Heathrow has ordered 18 of the pods for a year-long test on two miles of track starting in 2008. At first they will be used to link a car park on the perimeter of the airport to Terminal One.
The difference for passengers will be not so much the journey time -- which will be about four minutes -- but how long they have to wait.
Instead of huddling under a shelter for as long as 20 minutes as they currently do waiting for a bus, the pod will be at most a minute away.
While not blindingly fast, the battery-powered pods will travel at up to 25 mph on a concrete track, entering the airport via the small service tunnels which run alongside the road tunnel linking Heathrow to the M4 spur. They will be guided by an array of sensors alongside the pathway.
Martin Lowson, the founder of Advanced Transport Systems, could scarcely contain his enthusiasm yesterday over the baby he has been developing for a decade.
"People may arrive at Heathrow in style in their BMWs and Mercedes, but then they have to hoik their luggage out of the boot and clamber on to a bus," he said.

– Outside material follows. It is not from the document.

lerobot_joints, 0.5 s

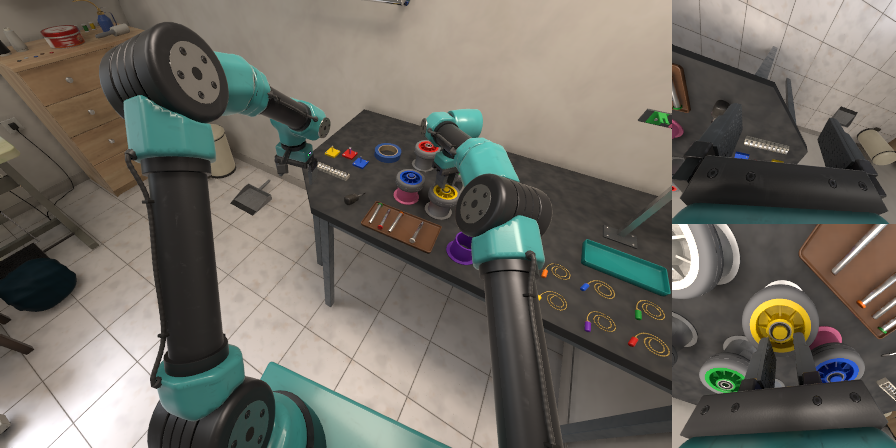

"Hopefully their journey will now be better. The transport will be waiting for you rather than you waiting for the transport."
He added that the one-year trial could merely be a taster of a far more radical scheme, which could be in place by 2012 if all goes well with the Terminal One experiment.
BAA hopes to roll out the network to encompass the other terminals and eventually to airports across the country.
In short, it could change the tired image of Heathrow, giving a facelift to an airport under pressure from competitors on the Continent for the title of Europe's main hub.
Taking in the new terminal five and all car parks, the scheme will need 30 miles of track and up to 500 capsules.
It could, for example, cut from 75 minutes to 10 minutes the time a passenger has to allow for transfer from a flight arriving at Terminal One to another departing from Terminal Four.
The pods are capable of using sophisticated computer technology which would, for example, take a passenger to the correct terminal once the flight number is tapped in on a console. The computer could also read flight details on a chip embedded in a passenger's frequent flyer card and the rubber-wheeled capsules could even go direct to the check-in desk.
"Every booking has a name attached to it," said Mr Lowson. "Getting a computer to identify the flight and take a passenger to the correct terminal is simple data processing.
"It is just an extension of the automatic check in process which airports have at the moment."